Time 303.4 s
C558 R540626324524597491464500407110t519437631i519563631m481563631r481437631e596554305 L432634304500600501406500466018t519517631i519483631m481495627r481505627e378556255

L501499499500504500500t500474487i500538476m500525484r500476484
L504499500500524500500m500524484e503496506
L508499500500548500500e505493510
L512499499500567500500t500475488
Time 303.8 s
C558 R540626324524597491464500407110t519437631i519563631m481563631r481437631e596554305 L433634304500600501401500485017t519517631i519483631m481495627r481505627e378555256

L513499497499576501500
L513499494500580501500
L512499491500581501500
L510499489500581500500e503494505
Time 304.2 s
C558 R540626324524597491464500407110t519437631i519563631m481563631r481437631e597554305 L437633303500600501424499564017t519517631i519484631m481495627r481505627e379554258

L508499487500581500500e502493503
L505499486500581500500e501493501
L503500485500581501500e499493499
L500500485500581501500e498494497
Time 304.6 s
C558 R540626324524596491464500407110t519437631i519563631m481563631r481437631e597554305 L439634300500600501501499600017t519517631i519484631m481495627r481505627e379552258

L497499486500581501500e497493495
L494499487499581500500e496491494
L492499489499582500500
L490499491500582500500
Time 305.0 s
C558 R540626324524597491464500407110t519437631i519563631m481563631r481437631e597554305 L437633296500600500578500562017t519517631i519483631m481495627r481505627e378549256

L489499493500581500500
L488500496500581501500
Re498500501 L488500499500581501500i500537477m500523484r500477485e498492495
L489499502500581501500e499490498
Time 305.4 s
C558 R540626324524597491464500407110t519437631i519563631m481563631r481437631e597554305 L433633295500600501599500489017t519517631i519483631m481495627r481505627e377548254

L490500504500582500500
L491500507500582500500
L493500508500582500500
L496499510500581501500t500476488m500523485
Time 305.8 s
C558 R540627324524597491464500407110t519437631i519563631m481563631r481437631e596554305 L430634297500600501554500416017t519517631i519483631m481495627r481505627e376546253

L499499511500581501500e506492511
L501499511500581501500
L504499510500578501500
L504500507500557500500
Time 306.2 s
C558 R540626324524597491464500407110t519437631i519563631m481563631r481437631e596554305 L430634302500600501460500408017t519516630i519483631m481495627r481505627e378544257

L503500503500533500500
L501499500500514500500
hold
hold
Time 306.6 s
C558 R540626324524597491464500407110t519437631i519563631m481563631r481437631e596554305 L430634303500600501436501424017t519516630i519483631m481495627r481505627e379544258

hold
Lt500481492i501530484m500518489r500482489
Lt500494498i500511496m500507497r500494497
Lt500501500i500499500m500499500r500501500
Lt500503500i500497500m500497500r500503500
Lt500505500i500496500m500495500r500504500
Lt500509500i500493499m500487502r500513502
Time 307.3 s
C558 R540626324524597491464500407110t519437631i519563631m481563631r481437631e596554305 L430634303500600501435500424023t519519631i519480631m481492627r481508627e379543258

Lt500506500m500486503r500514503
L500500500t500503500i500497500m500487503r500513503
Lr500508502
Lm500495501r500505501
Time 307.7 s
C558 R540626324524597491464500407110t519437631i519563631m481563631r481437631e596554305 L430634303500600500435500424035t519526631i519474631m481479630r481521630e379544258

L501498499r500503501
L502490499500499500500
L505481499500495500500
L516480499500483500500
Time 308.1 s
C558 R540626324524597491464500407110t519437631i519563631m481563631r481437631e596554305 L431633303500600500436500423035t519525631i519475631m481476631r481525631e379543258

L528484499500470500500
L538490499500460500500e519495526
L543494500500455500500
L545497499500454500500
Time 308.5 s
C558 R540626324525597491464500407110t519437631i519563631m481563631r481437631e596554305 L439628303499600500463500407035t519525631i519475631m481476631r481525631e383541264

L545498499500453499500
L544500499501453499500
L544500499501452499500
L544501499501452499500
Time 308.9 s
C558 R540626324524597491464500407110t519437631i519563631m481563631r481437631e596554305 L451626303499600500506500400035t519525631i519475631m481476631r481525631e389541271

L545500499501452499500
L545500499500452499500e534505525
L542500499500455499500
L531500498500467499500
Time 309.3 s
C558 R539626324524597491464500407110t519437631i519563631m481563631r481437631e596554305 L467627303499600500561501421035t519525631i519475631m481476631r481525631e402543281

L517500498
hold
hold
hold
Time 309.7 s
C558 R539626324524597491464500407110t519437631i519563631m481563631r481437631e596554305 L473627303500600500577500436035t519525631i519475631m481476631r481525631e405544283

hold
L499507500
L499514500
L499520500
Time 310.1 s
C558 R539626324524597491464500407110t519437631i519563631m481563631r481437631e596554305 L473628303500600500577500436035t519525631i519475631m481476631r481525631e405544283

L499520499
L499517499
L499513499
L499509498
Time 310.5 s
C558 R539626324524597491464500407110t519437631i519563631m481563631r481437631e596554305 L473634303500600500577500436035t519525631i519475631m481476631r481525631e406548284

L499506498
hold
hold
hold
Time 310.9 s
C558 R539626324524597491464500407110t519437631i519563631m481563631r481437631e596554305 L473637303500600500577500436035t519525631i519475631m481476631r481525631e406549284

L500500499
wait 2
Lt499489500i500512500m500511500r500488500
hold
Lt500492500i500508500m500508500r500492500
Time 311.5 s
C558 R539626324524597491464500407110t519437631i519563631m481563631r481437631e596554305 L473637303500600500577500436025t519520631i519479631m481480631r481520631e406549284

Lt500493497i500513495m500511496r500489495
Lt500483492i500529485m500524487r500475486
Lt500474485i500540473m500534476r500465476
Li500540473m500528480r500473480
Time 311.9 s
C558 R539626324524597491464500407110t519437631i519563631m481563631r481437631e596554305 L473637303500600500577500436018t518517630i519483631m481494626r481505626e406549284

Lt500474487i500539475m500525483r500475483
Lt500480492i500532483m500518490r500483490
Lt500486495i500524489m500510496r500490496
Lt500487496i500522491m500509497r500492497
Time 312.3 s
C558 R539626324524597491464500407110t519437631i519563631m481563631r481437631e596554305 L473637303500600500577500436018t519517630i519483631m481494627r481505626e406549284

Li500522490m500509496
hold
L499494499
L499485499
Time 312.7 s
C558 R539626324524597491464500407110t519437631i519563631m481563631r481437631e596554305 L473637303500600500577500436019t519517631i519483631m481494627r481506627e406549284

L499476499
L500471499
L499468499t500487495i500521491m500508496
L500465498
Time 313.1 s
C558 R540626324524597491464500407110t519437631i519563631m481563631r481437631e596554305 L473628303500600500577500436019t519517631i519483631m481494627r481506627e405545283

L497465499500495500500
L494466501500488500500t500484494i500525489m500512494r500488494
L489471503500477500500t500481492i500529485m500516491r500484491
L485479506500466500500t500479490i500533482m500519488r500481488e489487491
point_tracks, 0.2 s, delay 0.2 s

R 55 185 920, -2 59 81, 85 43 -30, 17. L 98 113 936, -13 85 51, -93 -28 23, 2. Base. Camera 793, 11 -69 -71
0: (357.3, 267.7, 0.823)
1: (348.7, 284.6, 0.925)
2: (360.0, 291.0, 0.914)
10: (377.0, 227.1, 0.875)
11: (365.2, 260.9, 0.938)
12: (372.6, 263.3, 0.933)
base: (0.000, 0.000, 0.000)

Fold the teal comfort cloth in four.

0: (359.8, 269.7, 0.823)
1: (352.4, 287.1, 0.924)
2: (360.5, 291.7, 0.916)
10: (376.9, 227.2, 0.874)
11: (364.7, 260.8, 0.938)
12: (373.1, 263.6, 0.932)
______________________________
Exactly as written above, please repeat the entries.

Time 303.4 s
C558 R540626324524597491464500407110t519437631i519563631m481563631r481437631e596554305 L432634304500600501406500466018t519517631i519483631m481495627r481505627e378556255

L501499499500504500500t500474487i500538476m500525484r500476484
L504499500500524500500m500524484e503496506
L508499500500548500500e505493510
L512499499500567500500t500475488
Time 303.8 s
C558 R540626324524597491464500407110t519437631i519563631m481563631r481437631e596554305 L433634304500600501401500485017t519517631i519483631m481495627r481505627e378555256

L513499497499576501500
L513499494500580501500
L512499491500581501500
L510499489500581500500e503494505
Time 304.2 s
C558 R540626324524597491464500407110t519437631i519563631m481563631r481437631e597554305 L437633303500600501424499564017t519517631i519484631m481495627r481505627e379554258

L508499487500581500500e502493503
L505499486500581500500e501493501
L503500485500581501500e499493499
L500500485500581501500e498494497
Time 304.6 s
C558 R540626324524596491464500407110t519437631i519563631m481563631r481437631e597554305 L439634300500600501501499600017t519517631i519484631m481495627r481505627e379552258

L497499486500581501500e497493495
L494499487499581500500e496491494
L492499489499582500500
L490499491500582500500
Time 305.0 s
C558 R540626324524597491464500407110t519437631i519563631m481563631r481437631e597554305 L437633296500600500578500562017t519517631i519483631m481495627r481505627e378549256

L489499493500581500500
L488500496500581501500
Re498500501 L488500499500581501500i500537477m500523484r500477485e498492495
L489499502500581501500e499490498
Time 305.4 s
C558 R540626324524597491464500407110t519437631i519563631m481563631r481437631e597554305 L433633295500600501599500489017t519517631i519483631m481495627r481505627e377548254

L490500504500582500500
L491500507500582500500
L493500508500582500500
L496499510500581501500t500476488m500523485
Time 305.8 s
C558 R540627324524597491464500407110t519437631i519563631m481563631r481437631e596554305 L430634297500600501554500416017t519517631i519483631m481495627r481505627e376546253

L499499511500581501500e506492511
L501499511500581501500
L504499510500578501500
L504500507500557500500
Time 306.2 s
C558 R540626324524597491464500407110t519437631i519563631m481563631r481437631e596554305 L430634302500600501460500408017t519516630i519483631m481495627r481505627e378544257

L503500503500533500500
L501499500500514500500
hold
hold
Time 306.6 s
C558 R540626324524597491464500407110t519437631i519563631m481563631r481437631e596554305 L430634303500600501436501424017t519516630i519483631m481495627r481505627e379544258

hold
Lt500481492i501530484m500518489r500482489
Lt500494498i500511496m500507497r500494497
Lt500501500i500499500m500499500r500501500
Lt500503500i500497500m500497500r500503500
Lt500505500i500496500m500495500r500504500
Lt500509500i500493499m500487502r500513502
Time 307.3 s
C558 R540626324524597491464500407110t519437631i519563631m481563631r481437631e596554305 L430634303500600501435500424023t519519631i519480631m481492627r481508627e379543258

Lt500506500m500486503r500514503
L500500500t500503500i500497500m500487503r500513503
Lr500508502
Lm500495501r500505501
Time 307.7 s
C558 R540626324524597491464500407110t519437631i519563631m481563631r481437631e596554305 L430634303500600500435500424035t519526631i519474631m481479630r481521630e379544258

L501498499r500503501
L502490499500499500500
L505481499500495500500
L516480499500483500500
Time 308.1 s
C558 R540626324524597491464500407110t519437631i519563631m481563631r481437631e596554305 L431633303500600500436500423035t519525631i519475631m481476631r481525631e379543258

L528484499500470500500
L538490499500460500500e519495526
L543494500500455500500
L545497499500454500500
Time 308.5 s
C558 R540626324525597491464500407110t519437631i519563631m481563631r481437631e596554305 L439628303499600500463500407035t519525631i519475631m481476631r481525631e383541264

L545498499500453499500
L544500499501453499500
L544500499501452499500
L544501499501452499500
Time 308.9 s
C558 R540626324524597491464500407110t519437631i519563631m481563631r481437631e596554305 L451626303499600500506500400035t519525631i519475631m481476631r481525631e389541271

L545500499501452499500
L545500499500452499500e534505525
L542500499500455499500
L531500498500467499500
Time 309.3 s
C558 R539626324524597491464500407110t519437631i519563631m481563631r481437631e596554305 L467627303499600500561501421035t519525631i519475631m481476631r481525631e402543281

L517500498
hold
hold
hold
Time 309.7 s
C558 R539626324524597491464500407110t519437631i519563631m481563631r481437631e596554305 L473627303500600500577500436035t519525631i519475631m481476631r481525631e405544283

hold
L499507500
L499514500
L499520500
Time 310.1 s
C558 R539626324524597491464500407110t519437631i519563631m481563631r481437631e596554305 L473628303500600500577500436035t519525631i519475631m481476631r481525631e405544283

L499520499
L499517499
L499513499
L499509498
Time 310.5 s
C558 R539626324524597491464500407110t519437631i519563631m481563631r481437631e596554305 L473634303500600500577500436035t519525631i519475631m481476631r481525631e406548284

L499506498
hold
hold
hold
Time 310.9 s
C558 R539626324524597491464500407110t519437631i519563631m481563631r481437631e596554305 L473637303500600500577500436035t519525631i519475631m481476631r481525631e406549284

L500500499
wait 2
Lt499489500i500512500m500511500r500488500
hold
Lt500492500i500508500m500508500r500492500
Time 311.5 s
C558 R539626324524597491464500407110t519437631i519563631m481563631r481437631e596554305 L473637303500600500577500436025t519520631i519479631m481480631r481520631e406549284

Lt500493497i500513495m500511496r500489495
Lt500483492i500529485m500524487r500475486
Lt500474485i500540473m500534476r500465476
Li500540473m500528480r500473480
Time 311.9 s
C558 R539626324524597491464500407110t519437631i519563631m481563631r481437631e596554305 L473637303500600500577500436018t518517630i519483631m481494626r481505626e406549284

Lt500474487i500539475m500525483r500475483
Lt500480492i500532483m500518490r500483490
Lt500486495i500524489m500510496r500490496
Lt500487496i500522491m500509497r500492497
Time 312.3 s
C558 R539626324524597491464500407110t519437631i519563631m481563631r481437631e596554305 L473637303500600500577500436018t519517630i519483631m481494627r481505626e406549284

Li500522490m500509496
hold
L499494499
L499485499
Time 312.7 s
C558 R539626324524597491464500407110t519437631i519563631m481563631r481437631e596554305 L473637303500600500577500436019t519517631i519483631m481494627r481506627e406549284

L499476499
L500471499
L499468499t500487495i500521491m500508496
L500465498
Time 313.1 s
C558 R540626324524597491464500407110t519437631i519563631m481563631r481437631e596554305 L473628303500600500577500436019t519517631i519483631m481494627r481506627e405545283

L497465499500495500500
L494466501500488500500t500484494i500525489m500512494r500488494
L489471503500477500500t500481492i500529485m500516491r500484491
L485479506500466500500t500479490i500533482m500519488r500481488e489487491
point_tracks, 0.2 s, delay 0.2 s

R 55 185 920, -2 59 81, 85 43 -30, 17. L 98 113 936, -13 85 51, -93 -28 23, 2. Base. Camera 793, 11 -69 -71
0: (357.3, 267.7, 0.823)
1: (348.7, 284.6, 0.925)
2: (360.0, 291.0, 0.914)
10: (377.0, 227.1, 0.875)
11: (365.2, 260.9, 0.938)
12: (372.6, 263.3, 0.933)
base: (0.000, 0.000, 0.000)

Fold the teal comfort cloth in four.

0: (359.8, 269.7, 0.823)
1: (352.4, 287.1, 0.924)
2: (360.5, 291.7, 0.916)
10: (376.9, 227.2, 0.874)
11: (364.7, 260.8, 0.938)
12: (373.1, 263.6, 0.932)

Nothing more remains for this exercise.